Detesto el fútbol. Jamás aprendí a patear una pelota, hacer una gambeta o convertir un gol. No leo los periódicos deportivos, no veo prácticas deportivas por televisión, ni escucho partidos de fútbol por radio. El fútbol no me interesa en absoluto.
Poco tiempo antes de comenzar el Mundial de Alemania, había conseguido un televisor prestado por una biblioteca popular que no le daba utilidad. Al traerlo a la escuela, muchos me preguntaron si era para ver los partidos del Mundial. A todos les contesté que no, que lo traía para que los chicos pudieran entretenerse en determinados momentos del día y para ver películas relacionadas con los temas de estudio.
Pero se acercó la hora del comienzo del campeonato y, como soy un convencido de que nadie tiene que pensar como yo ni compartir mis gustos, dispuse que los chicos, sus maestros y el resto del personal de la escuela, vieran los partidos en el Salón de Actos, donde se había instalado el televisor recién llegado.

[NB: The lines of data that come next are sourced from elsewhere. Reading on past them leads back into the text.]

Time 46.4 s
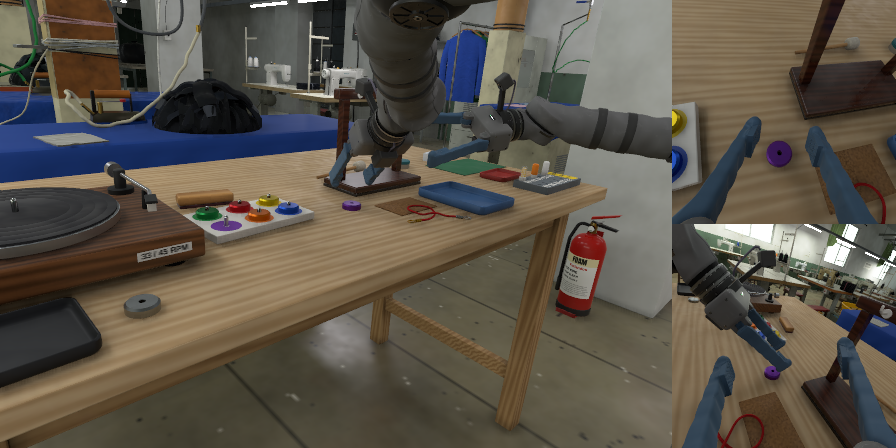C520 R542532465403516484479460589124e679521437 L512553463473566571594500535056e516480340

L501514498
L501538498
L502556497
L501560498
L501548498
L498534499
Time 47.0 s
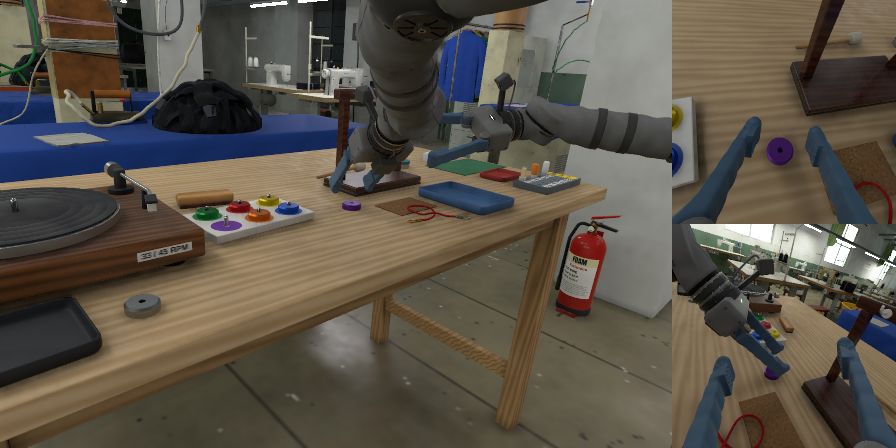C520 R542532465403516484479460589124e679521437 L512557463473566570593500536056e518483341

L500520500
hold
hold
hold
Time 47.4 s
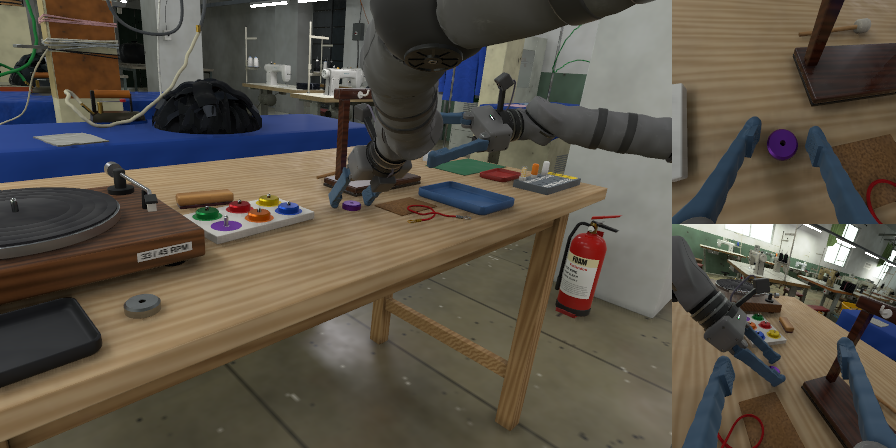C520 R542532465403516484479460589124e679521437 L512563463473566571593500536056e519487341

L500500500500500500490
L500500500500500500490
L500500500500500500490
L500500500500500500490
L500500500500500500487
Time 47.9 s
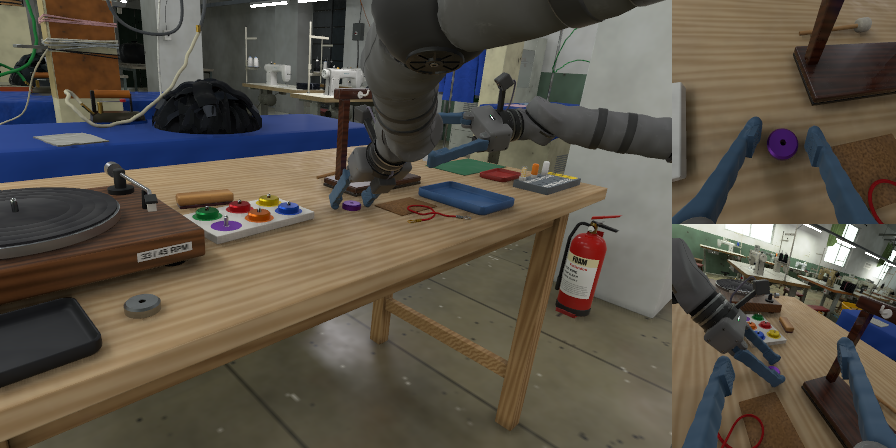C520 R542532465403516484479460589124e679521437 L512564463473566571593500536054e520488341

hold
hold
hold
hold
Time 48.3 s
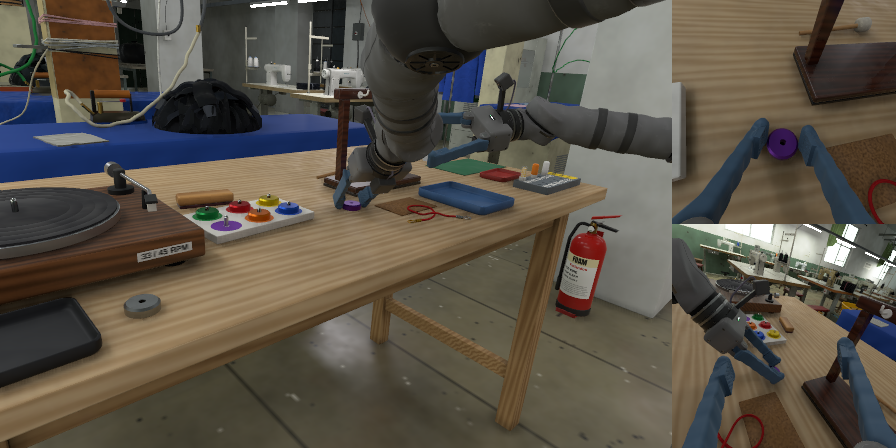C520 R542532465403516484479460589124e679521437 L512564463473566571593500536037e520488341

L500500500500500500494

Así fue como el viernes 16, los chicos estaban expectantes por el partido de la Argentina frente a Serbia y Montenegro. Miré el comienzo y me fui a seguir trabajando en la Dirección. A los pocos minutos, un estruendoso “gooool” resonó en toda la escuela. Salí rápido para ver la repetición y me encantó la jugada. Volví a la Dirección y otra vez se escuchó un griterío: ahora los chicos saltaban y se abrazaban...

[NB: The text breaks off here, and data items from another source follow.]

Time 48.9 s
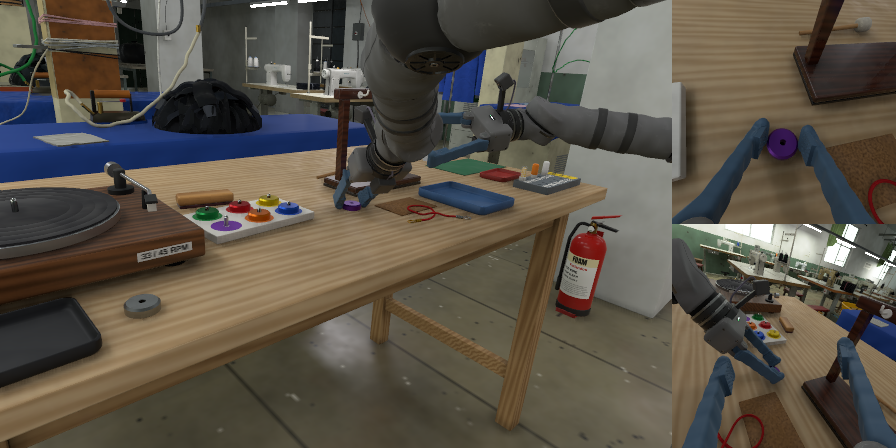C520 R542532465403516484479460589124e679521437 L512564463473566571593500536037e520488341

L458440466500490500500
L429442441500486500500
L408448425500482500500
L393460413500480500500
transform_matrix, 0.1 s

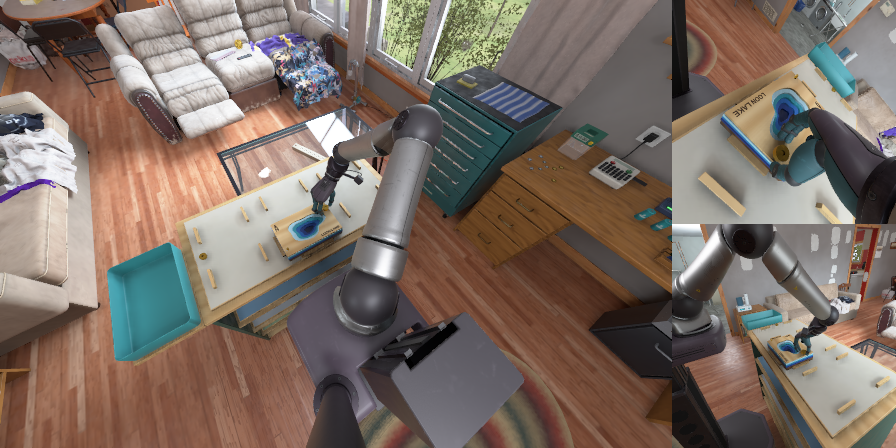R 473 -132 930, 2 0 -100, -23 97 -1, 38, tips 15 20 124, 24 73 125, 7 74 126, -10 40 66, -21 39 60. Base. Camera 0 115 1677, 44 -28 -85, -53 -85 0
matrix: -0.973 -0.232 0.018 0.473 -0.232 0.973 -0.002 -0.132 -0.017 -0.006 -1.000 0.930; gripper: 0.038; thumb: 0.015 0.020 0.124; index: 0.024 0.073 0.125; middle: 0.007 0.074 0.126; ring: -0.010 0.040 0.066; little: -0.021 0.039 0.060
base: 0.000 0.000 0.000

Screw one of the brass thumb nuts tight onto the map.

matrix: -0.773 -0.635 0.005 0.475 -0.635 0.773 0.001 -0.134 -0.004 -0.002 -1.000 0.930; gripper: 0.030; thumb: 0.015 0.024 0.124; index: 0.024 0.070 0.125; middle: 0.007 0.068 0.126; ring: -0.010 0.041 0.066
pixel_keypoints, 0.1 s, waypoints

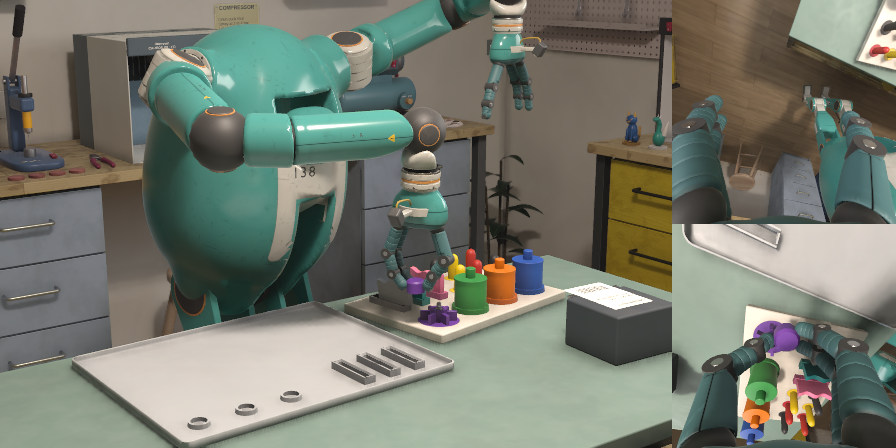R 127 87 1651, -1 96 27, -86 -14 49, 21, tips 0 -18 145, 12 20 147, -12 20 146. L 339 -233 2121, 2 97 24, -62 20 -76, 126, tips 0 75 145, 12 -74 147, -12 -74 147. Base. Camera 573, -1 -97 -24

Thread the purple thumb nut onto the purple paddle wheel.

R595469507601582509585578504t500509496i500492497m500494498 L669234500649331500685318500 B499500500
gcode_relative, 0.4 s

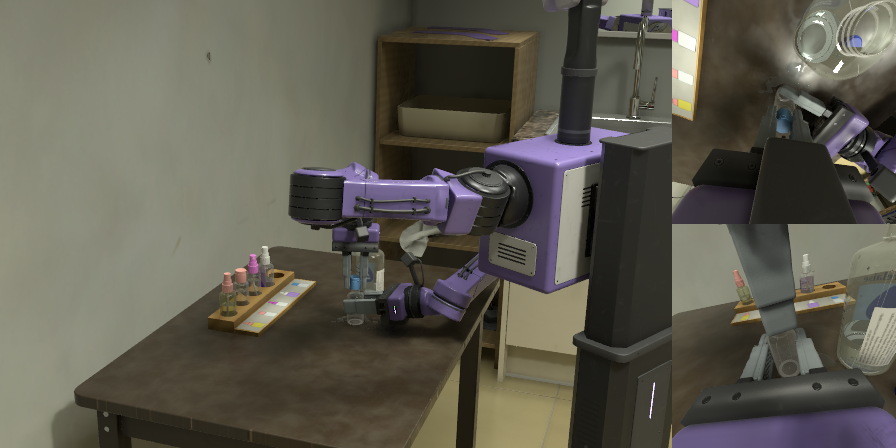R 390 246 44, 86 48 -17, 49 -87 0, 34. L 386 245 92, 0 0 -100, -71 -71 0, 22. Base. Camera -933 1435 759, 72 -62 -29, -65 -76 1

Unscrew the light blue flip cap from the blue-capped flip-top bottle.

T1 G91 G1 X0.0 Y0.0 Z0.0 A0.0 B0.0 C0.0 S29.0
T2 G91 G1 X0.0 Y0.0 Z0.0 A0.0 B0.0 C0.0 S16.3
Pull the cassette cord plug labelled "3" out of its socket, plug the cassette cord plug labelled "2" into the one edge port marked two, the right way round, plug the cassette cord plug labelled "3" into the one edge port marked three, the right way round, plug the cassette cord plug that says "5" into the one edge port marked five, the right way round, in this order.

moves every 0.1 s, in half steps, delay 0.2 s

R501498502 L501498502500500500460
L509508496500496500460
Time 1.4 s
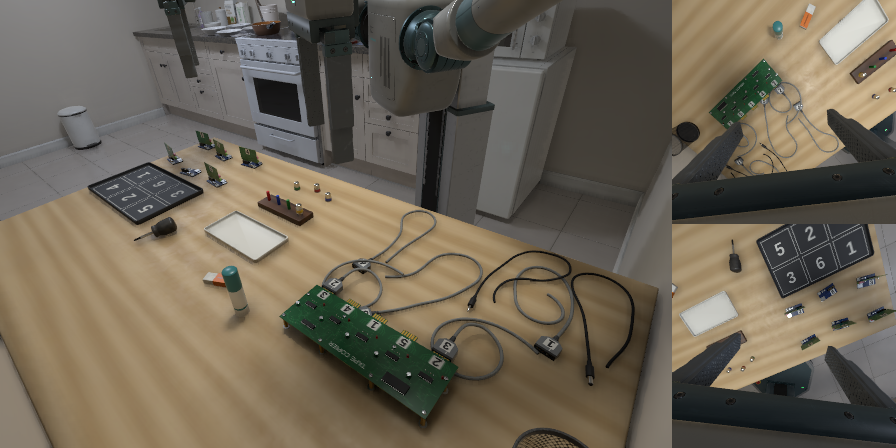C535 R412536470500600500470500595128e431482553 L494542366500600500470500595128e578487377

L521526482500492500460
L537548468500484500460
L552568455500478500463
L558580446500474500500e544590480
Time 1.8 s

Me puse a mirarlos con atención, casi todos los alumnos son de piel cobriza, pero aquel día el color de sus caritas estaba escondido por pintura celeste y blanca. En un rincón, algunos cortaban papelitos, otros se habían colocado la escarapela argentina o lucían camisetas de la selección nacional.

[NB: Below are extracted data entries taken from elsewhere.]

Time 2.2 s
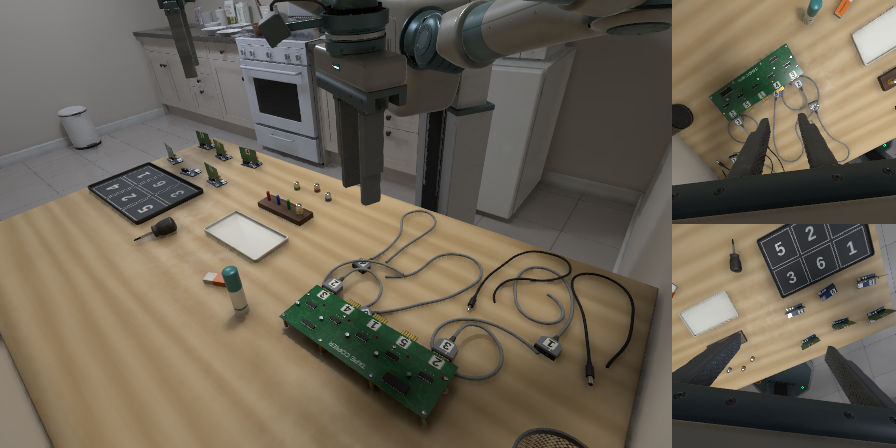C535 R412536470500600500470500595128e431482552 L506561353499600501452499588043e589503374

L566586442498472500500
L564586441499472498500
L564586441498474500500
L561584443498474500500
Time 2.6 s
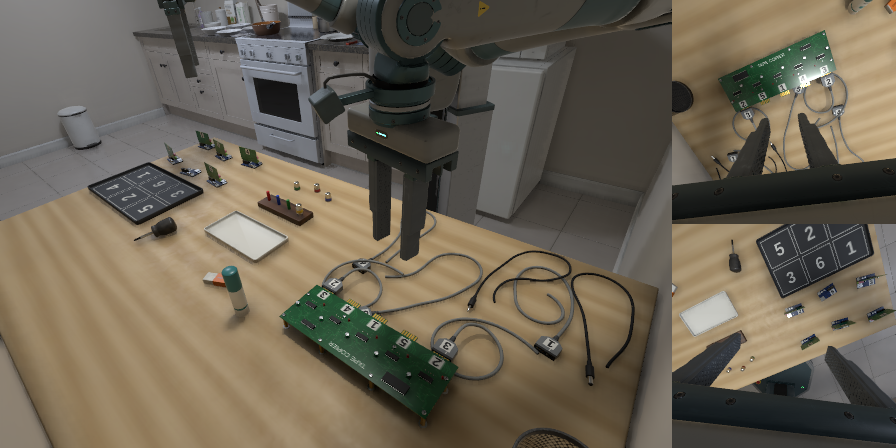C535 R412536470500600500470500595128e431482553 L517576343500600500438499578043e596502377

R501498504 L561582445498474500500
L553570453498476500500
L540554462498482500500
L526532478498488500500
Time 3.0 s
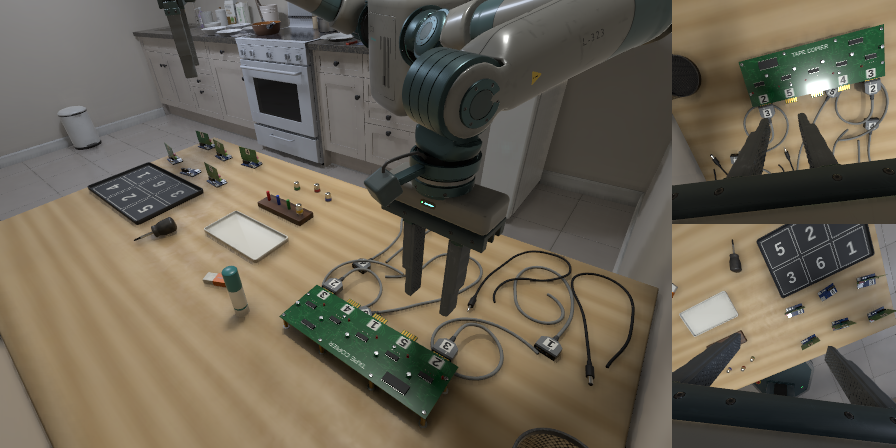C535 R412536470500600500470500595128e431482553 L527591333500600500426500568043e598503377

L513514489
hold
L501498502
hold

Llegó el tercer gol, terminó el primer tiempo, arrancó el segundo y con el cuarto gol ya volaban los papelitos, mientras la portera me reprochaba: “Señor Director, cuando termine el partido usted va a tener que barrer el salón de actos” y nos reíamos juntos.
Con los dos goles finales, los alumnos estaban enloquecidos. Volví a
mirarlos, pensé en la alegría de esos chicos humildes, casi todos hijos de
madres y padres nacidos en distintas provincias de nuestro país o en
Bolivia o Paraguay. Muchos, nacidos ellos mismos en países vecinos.
Aquellos chicos casi me hicieron llorar. En ese momento todos se sentían
argentinos. “Somos sudamericanos –reflexioné- ¡somos hermanos!”.